One legislative proposal wants to make electric vehicle charging projects eligible for an existing clean energy program.

Rep. Joe Ciresi, D-Royersford, introduced House Bill 1474 to expand the Commercial Property-Assessed Clean Energy program, created by Act 30 of 2018, to include EV charging stations.

“As electric vehicles become increasingly common, we need to make sure we have a developed statewide infrastructure with access to convenient charging stations,” Ciresi said in a press release. “This bill will unlock financing that would help businesses, workplaces, apartment buildings, and more locations install EV charging stations.”

The C-PACE program finances renewable energy or efficiency upgrades with a voluntary tax assessment paid by the property owner.
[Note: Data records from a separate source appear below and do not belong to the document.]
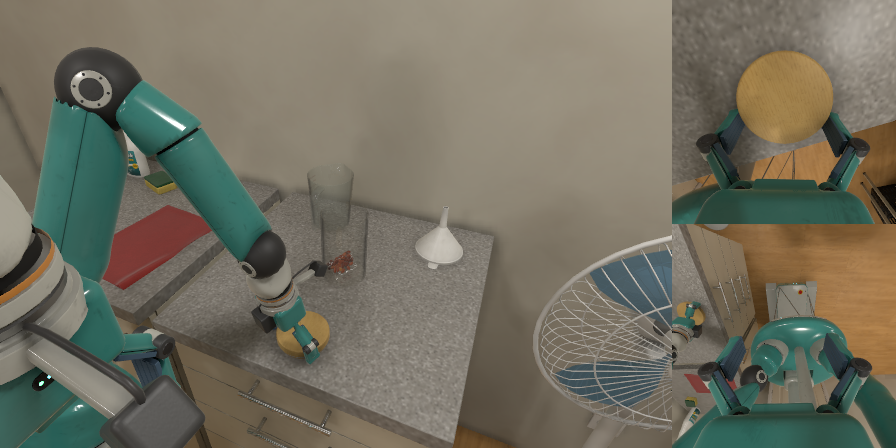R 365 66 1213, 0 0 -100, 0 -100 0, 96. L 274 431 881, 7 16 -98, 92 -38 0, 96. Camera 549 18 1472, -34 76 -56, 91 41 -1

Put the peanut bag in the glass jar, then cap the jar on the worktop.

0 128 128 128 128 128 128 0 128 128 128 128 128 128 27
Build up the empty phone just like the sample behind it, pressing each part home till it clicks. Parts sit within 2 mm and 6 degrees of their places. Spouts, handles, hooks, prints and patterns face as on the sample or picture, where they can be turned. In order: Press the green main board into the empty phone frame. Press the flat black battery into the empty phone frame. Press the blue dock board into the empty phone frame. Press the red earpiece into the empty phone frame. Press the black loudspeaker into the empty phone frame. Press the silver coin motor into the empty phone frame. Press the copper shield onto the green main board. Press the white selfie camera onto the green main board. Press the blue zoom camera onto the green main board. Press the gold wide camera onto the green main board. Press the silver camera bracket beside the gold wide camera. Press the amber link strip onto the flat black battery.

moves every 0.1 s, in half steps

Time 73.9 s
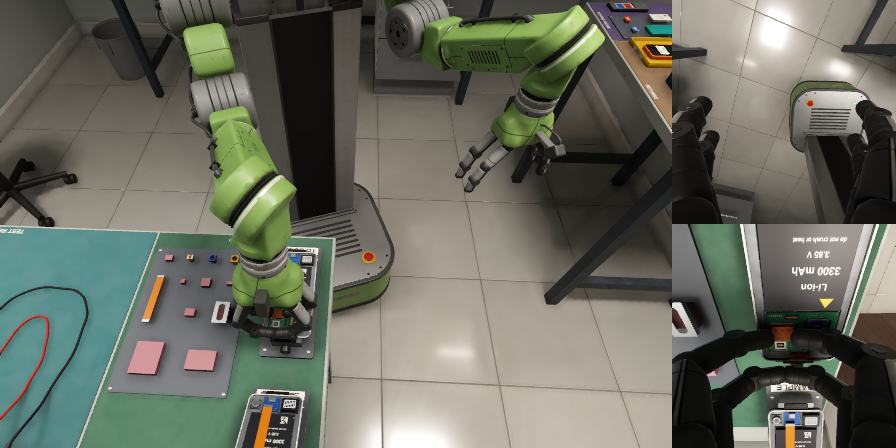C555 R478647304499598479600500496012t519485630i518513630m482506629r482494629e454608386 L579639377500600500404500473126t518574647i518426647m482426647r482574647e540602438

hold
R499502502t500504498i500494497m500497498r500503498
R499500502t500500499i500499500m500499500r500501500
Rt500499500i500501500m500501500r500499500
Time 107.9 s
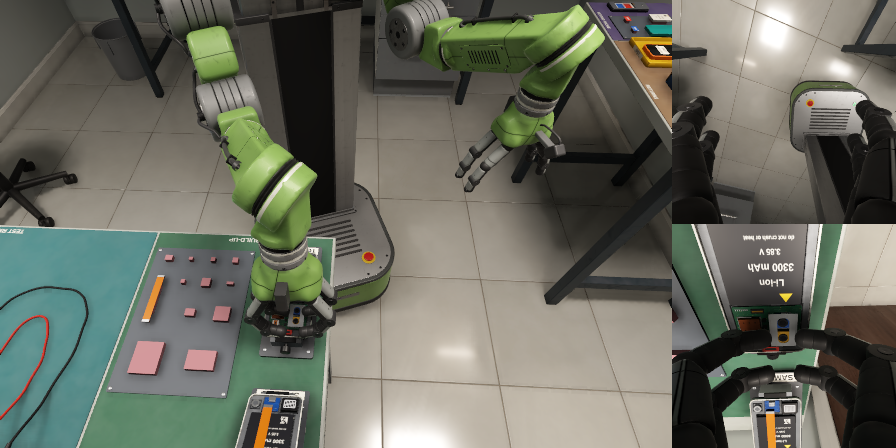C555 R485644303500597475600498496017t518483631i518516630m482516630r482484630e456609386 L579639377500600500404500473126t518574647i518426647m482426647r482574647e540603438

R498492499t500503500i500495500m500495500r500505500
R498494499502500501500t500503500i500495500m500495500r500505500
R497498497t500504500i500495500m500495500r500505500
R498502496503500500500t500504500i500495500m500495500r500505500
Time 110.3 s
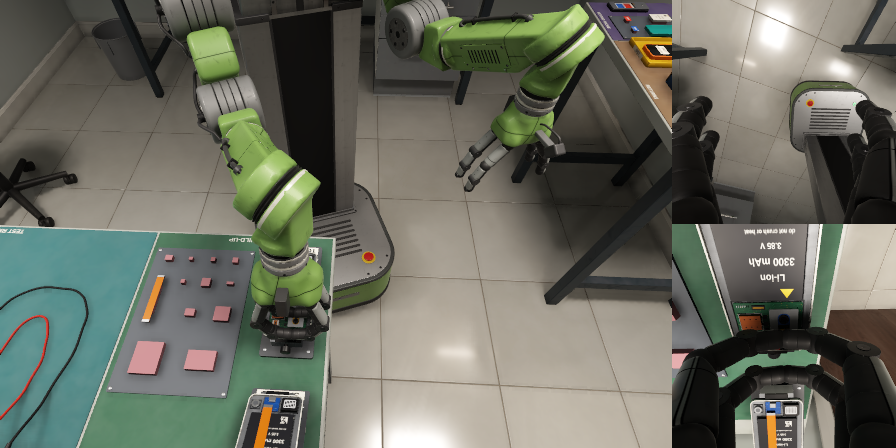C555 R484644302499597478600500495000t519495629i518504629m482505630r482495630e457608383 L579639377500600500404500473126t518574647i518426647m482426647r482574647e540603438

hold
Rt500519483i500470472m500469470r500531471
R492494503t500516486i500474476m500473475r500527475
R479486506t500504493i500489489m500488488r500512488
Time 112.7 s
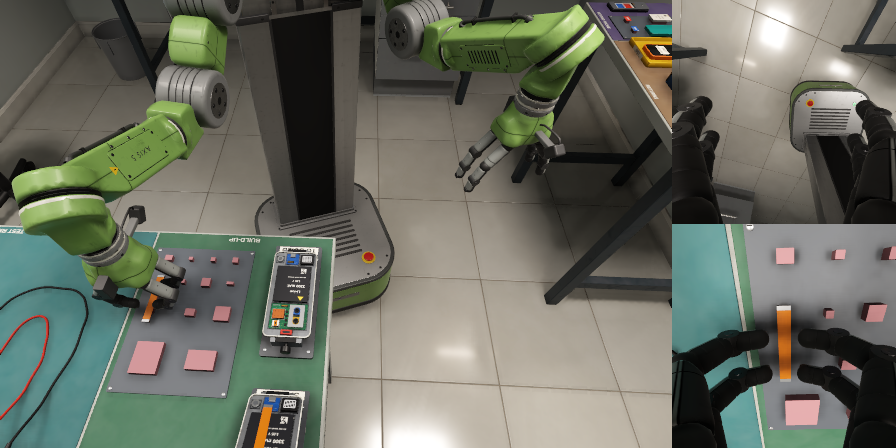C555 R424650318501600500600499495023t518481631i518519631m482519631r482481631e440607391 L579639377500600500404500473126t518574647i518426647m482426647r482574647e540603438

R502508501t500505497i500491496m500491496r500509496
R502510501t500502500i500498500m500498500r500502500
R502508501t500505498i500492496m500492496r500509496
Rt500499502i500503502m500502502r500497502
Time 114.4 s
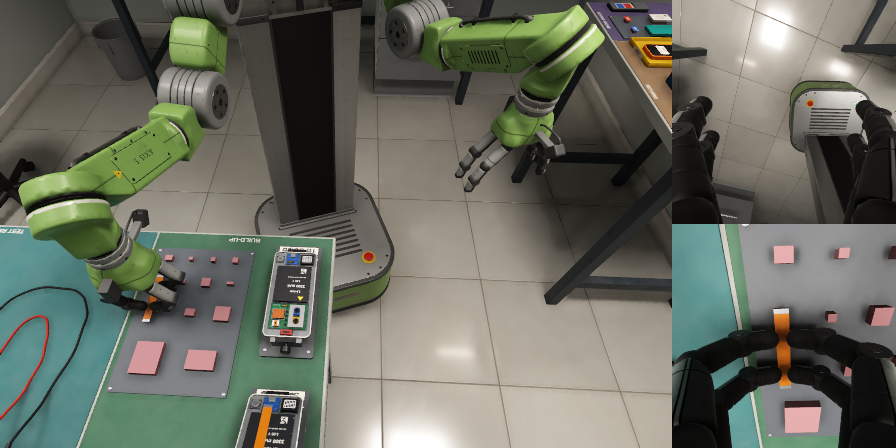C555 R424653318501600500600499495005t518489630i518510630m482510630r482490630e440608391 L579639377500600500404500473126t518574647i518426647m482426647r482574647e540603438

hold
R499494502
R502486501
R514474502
While the federal government promotes it, state legislatures must pass enabling legislation to create a state-level C-PACE program, either on a state or local level.
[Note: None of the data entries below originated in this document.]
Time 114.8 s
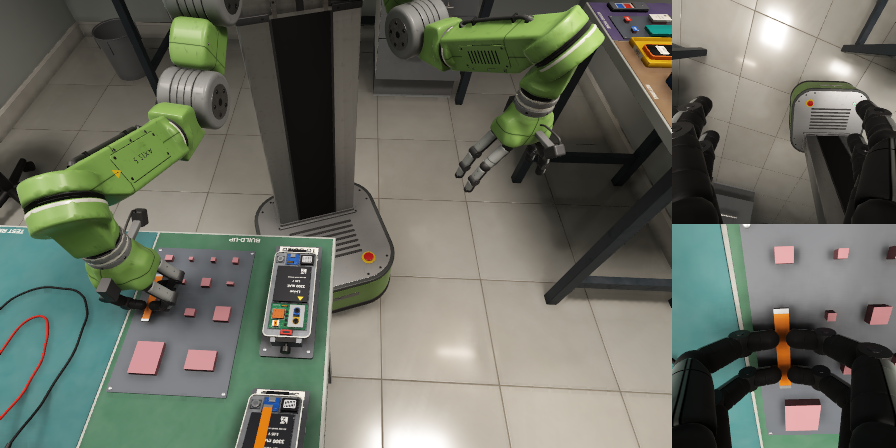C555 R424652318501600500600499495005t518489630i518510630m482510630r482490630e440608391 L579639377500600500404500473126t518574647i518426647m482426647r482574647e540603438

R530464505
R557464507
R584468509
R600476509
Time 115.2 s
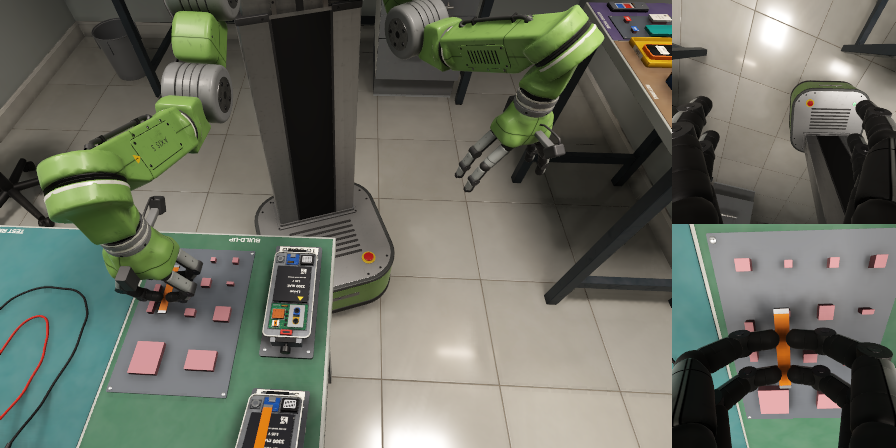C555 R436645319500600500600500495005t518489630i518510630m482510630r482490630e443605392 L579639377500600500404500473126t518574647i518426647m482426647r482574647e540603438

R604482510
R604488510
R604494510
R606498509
More than 37 states have passed C-PACE legislation and enabled $2 billion in projects.

In the commonwealth, 19 counties have C-PACE expansion programs – mostly around Philadelphia and Allegheny Counties – with active programs in another five counties. Roughly $250 million in investments have been due to the program, Ciresi noted in his legislative memo.

Projects in Pennsylvania have included energy efficiency upgrades, apartment complex construction, solar panel installation, and carbon-footprint reductions for warehouses.

The Department of Energy notes that, while the program can encourage energy efficiency, it can also “require dedicated local government staff time” and has high legal and administrative setup obligations.

Allowing EV charging stations to qualify for the program would come at a time when Pennsylvania is set to receive $62 million in federal money for EV charging stations over the next two years. Over the next five years, the commonwealth will receive $172 million to create an EV corridor from the National Electric Vehicle Infrastructure grant program.